Premier Barry O’Farrell has denied the government’s policy to allow licensed shooters in national parks has put the seat of Blue Mountains in danger for the Liberal Party.
The government last week announced licensed shooters would be allowed in 79 of the state’s national parks, nature reserves and conservation areas in a deal with the Shooters and Fishers Party to gain support for a Bill to privatise the State’s electricity assets.
While Blue Mountains National Park is not on the list, the decision has been criticised by the Opposition, conservationists and the NSW Public Service Association.
When asked if the decision put state MP Roza Sage’s job at risk in such an environmentally sensitive seat, Mr O’Farrell disagreed.
“No. This is a sensible conservation policy, that restricted, supervised programs of feral eradication including shooting of ferals which has been happening for decades, continues under the supervision of the National Parks and Wildlife Service,” he told the Gazette at a function in Penrith on Friday.
“World Heritage and wilderness areas are not part of any proposal to extend the hunting of ferals in our national parks.
“No park near a metropolitan centre or in a metropolitan centre will be affected.
“What is happening in 79 of 799 parks and reserves is additional efforts to reduce the number of feral animals that not only destroy habitat, not only destroy native animals, but also affect adjoining farms.”
Mrs Sage said pest animal eradication was already taking place and the new rules would allow trained shooters accredited with a restricted R-licence and who were also members of an approved hunting organisation into a larger area.
Licences were not available to “anyone found guilty within the last 10 years of cruelty or harm to animals, personal violence, damage to property, unlawful entry into land or is not a fit and proper person to hold the licence” and licence holders had to adhere to a code of conduct, she said.
“I personally have seen the damage that feral animals can do when growing up on a farm,” she said in a statement. “Our prize breeding animal was mauled and killed by a wild pig.
“The Minister for the Environment will determine when, where and how volunteer pest control is conducted in the national parks estate . . . [and] what can be culled. There are fines of up to $3300 per offence and up to $220,000 for killing a threatened species.”
The government has come under fire from local Labor members, who said said Mr O’Farrell had broken a pre-election promise not to turn national parks into hunting reserves
“Prior to the 2011 election Barry O’Farrell promised to protect our national parks from hunters, but now he is turning our protected conservation areas into hunting reserves,” Blue Mountains Labor spokesperson Trish Doyle said in a statement. “He categorically stated that the generators, poles and wires would not be privatised.
“He has grossly misled the public.”
NSW Upper House deputy Labor leader Adam Searle said Premier Barry O’Farrell was “fencing with words” over the issue.
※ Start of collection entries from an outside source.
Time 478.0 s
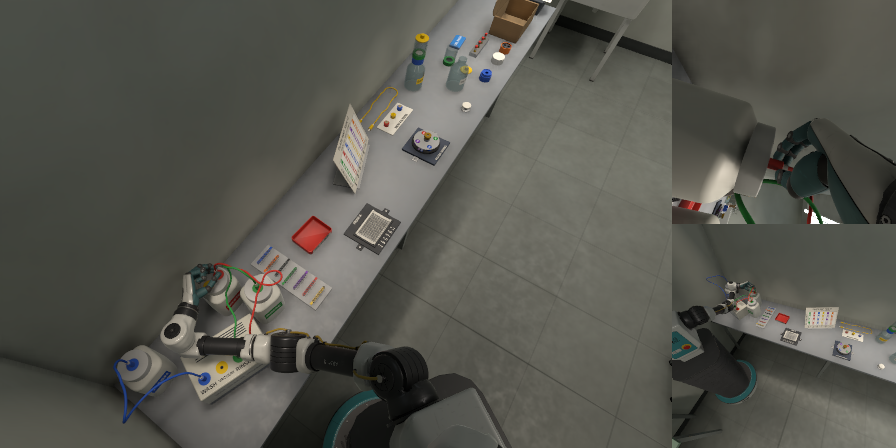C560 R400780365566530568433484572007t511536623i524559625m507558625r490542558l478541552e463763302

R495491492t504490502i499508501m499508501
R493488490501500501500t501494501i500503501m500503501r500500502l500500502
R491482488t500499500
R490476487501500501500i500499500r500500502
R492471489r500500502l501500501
“Although the government says it will not be done [in the Blue Mountains] does not make it right to be done anywhere,” he told the Gazette. “The government has not revealed how this will be enforced or policed and how it will be done without risks to safety.
“Certainly we could be next.
“What we don’t know is what else is part of the arrangement with the Shooters and Fishers Party. Given how important electricity was to the government, I don’t think the shooters would have extracted just this one commitment.”
Blue Mountains Conservation Society members have been urged to express “strong opposition” to the policy by contacting both the premier and Mrs Sage, and a protest was held outside a community cabinet meeting in Bathurst on Monday.
The NSW Public Service Association, representing park rangers, has asked its members to withhold information and expert advice from Environment Minister Robyn Parker, labelling recreational shooting of pest animals in National Parks an “unproven, untested, expensive and unsafe activity”.